商品やサービスの魅力を、相手に伝えるにはどうすればいいか。編集家の松永光弘さんは「たとえば、カフェの経営者が、浄水器の精度の高さをそのまま伝えても、受け手にとっては『他人ごと』である可能性が高い。相手に納得、共感してもらうには、『伝えたいこと』を再解釈して言い換えることが必要だ」という――。

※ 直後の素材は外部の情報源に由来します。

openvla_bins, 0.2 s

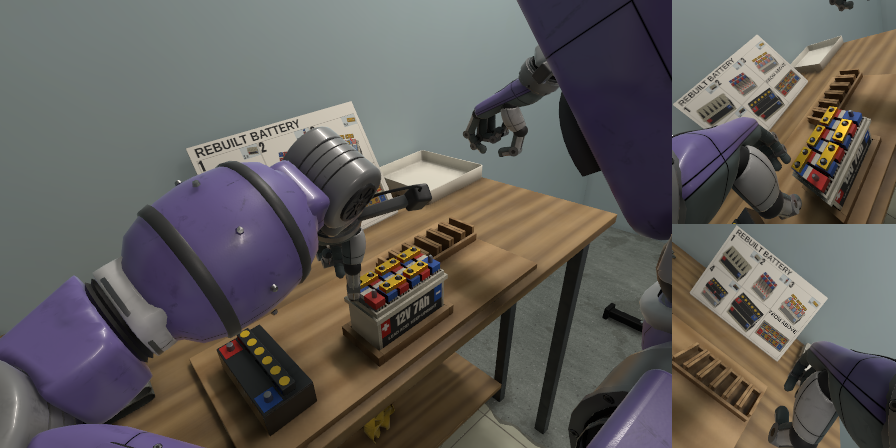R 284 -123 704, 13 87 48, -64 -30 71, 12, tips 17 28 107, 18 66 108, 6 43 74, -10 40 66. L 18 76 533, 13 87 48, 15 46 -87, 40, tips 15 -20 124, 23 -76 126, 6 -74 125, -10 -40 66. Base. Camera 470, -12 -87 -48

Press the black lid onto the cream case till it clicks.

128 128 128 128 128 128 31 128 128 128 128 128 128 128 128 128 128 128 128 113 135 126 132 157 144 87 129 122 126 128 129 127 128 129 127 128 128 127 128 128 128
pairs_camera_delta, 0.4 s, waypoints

※本稿は、松永光弘『伝え方 伝えたいことを、伝えてはいけない。』(クロスメディア・パブリッシング)の一部を再編集したものです。

家庭用浄水器のフィルターカートリッジ
写真=iStock.com/Andrii Medvediuk
※写真はイメージです

「伝えたいこと」は、しょせん「他人ごと」

「伝えたいこと」を伝えたほうがいいとよく聞きます。しかし、「伝えたいこと」をそのまま伝えても、なかなか受け入れてはもらえません。

それが受け手にとって「伝えられたいこと」でなければ、読んだり聞いたりしてもらえないからです。

ならば、受け手の注意を引くこと、ウケることだけを考えればいいのかというと、それもちがいます。当たり前の話ですが、いくらウケても、それが「伝えたいこと」と無関係であれば、そもそも伝え手にとって伝える意味がありません。

「伝えられたいこと」は、ただ受け手に望まれているだけでなく、伝え手にとっても意義のあるものでなくてはいけない。あくまでも「伝えられたいこと」は「伝えたいこと」を変換したものであるべきです。

では、「伝えたいこと」を「伝えられたいこと」に変換するにはどのようにすればいいのか。

怒りの葡萄』などで知られる作家、ジョン・スタインベックは、つぎのような言葉をのこしています。

「自分に関する物語でなければ、人は耳を傾けたりしない」

すなわち、ポイントは、受け手が「自分ごと」と感じられるようにすること、にあります。

「伝えたいこと」は伝え手目線のものであり、受け手にとっては「他人ごと」です。他人ごとだから、興味もわかないし、耳を傾ける気にもなりづらい。それを受け手が「自分ごと」と感じることができるように、再解釈して意味や価値を置きかえていく。